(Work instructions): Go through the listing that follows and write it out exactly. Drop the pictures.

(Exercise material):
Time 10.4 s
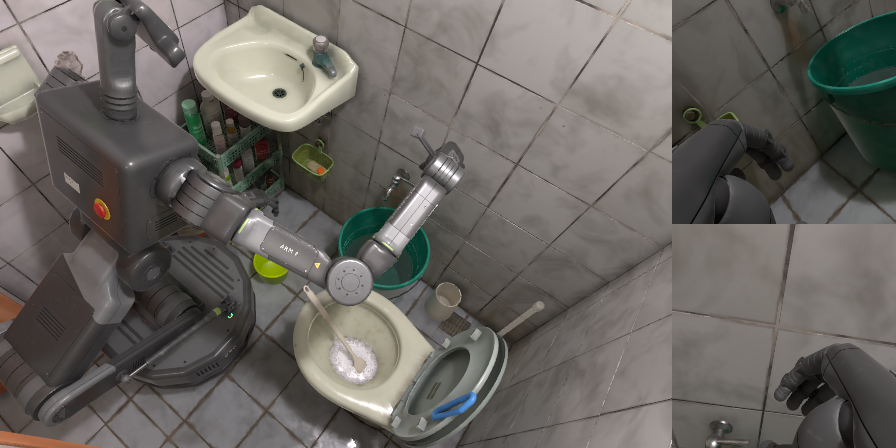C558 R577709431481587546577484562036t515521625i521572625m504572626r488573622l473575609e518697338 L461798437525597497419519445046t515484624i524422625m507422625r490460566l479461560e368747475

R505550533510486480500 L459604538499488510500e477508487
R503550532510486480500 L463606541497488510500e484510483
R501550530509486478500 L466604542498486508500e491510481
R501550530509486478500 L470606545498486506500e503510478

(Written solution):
Time 10.4 s
C558 R577709431481587546577484562036t515521625i521572625m504572626r488573622l473575609e518697338 L461798437525597497419519445046t515484624i524422625m507422625r490460566l479461560e368747475

R505550533510486480500 L459604538499488510500e477508487
R503550532510486480500 L463606541497488510500e484510483
R501550530509486478500 L466604542498486508500e491510481
R501550530509486478500 L470606545498486506500e503510478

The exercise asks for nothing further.